SLOs
Cognitora defines two SLO tiers: platform-SLOs that apply to the control plane (the routing decision, the admission queue, the KV cache) and workload-SLOs that the operator owns (TTFT and TPS for each model).
Platform SLOs (CI-gated)
These are the same numbers exposed in the README's perf table. Each
PR runs the perf harness in tests/perf/ and a
regression > 5% of any of them blocks merge.
| SLI | Target | Source |
|---|---|---|
cgn_router_routing_decision_seconds p99 | < 500 µs / vCPU | cgn-router::routing::score |
| HTTP overhead (router p99 − engine p99) | < 3 ms | tests/perf/router_overhead.rs |
cgn_kvcached_lookup_seconds p99 (warm) | < 200 µs | cgn-kvcached RAM tier |
cgn_kvcached_lookup_seconds p99 (cold) | < 5 ms | cgn-kvcached SSD tier |
| Cross-node 1 MiB block fetch p99 (10 GbE) | < 12 ms | QUIC transport |
| Cache hit ratio (representative trace) | ≥ 0.55 | cgn:cache_hit_ratio_5m |
| Energy efficiency vs round-robin baseline | ≥ 1.4× | tokens/s ÷ Σ watts |
Workload SLOs
Per-model, owned by whoever runs the deployment. Example targets we ship as defaults:
| Model class | TTFT p95 | Tokens/s p50 (per stream) |
|---|---|---|
| Small (≤8B) | 200 ms | 60 |
| Mid (≤30B) | 500 ms | 35 |
| Large | 1.0 s | 18 |
The router's admission control rejects requests once a node would
violate the configured [router.admission].ttft_slo_ms for the
model.

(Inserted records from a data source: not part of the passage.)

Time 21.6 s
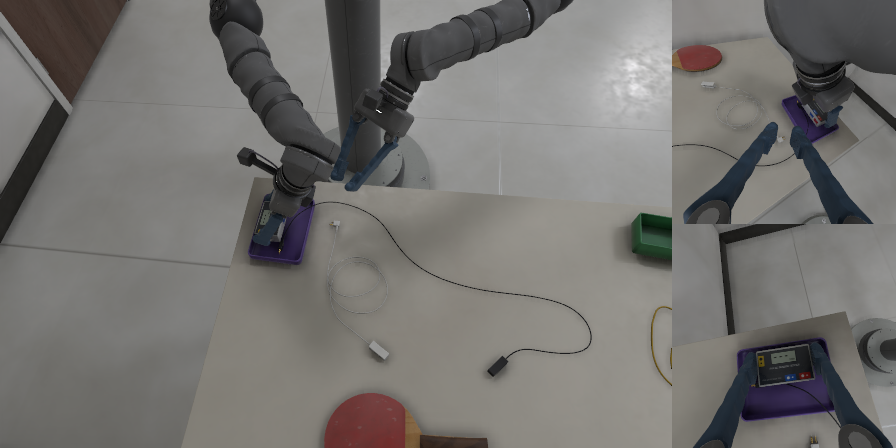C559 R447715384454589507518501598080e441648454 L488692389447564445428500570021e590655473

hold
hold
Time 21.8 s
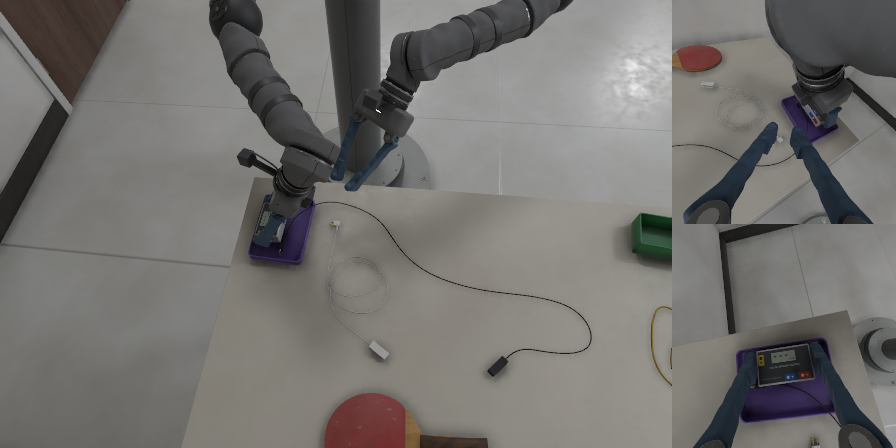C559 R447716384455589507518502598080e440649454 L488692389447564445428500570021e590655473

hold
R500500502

That ttft_slo_ms value should be set per-cluster from the
matching tier above.
Error budgets
A 30-day rolling window. Every SLO above gets a 99.5% target by default — that's 3.6 hours of error budget per month. The Helm chart's PrometheusRules emit:
cgn:slo_burn_rate_5m{model=...}— fast burn detector (1h, 14.4×)cgn:slo_burn_rate_1h{model=...}— slow burn detector (6h, 6×)

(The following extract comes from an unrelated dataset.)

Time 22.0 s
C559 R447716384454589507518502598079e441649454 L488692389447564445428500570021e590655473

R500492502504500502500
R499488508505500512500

Alerts fire when both windows are burning above their multiplier.
How we keep them honest
- Every PR runs the perf harness. It uses synthetic prompts and pre-warmed KV blocks so the numbers are reproducible. CI fails if p99 regresses > 5%.
- Release builds publish the numbers to the GitHub Release page so every tag has a reproducible baseline.
- Production scrapes the same series. The dashboards alert on real traffic; we don't lean on synthetic-only.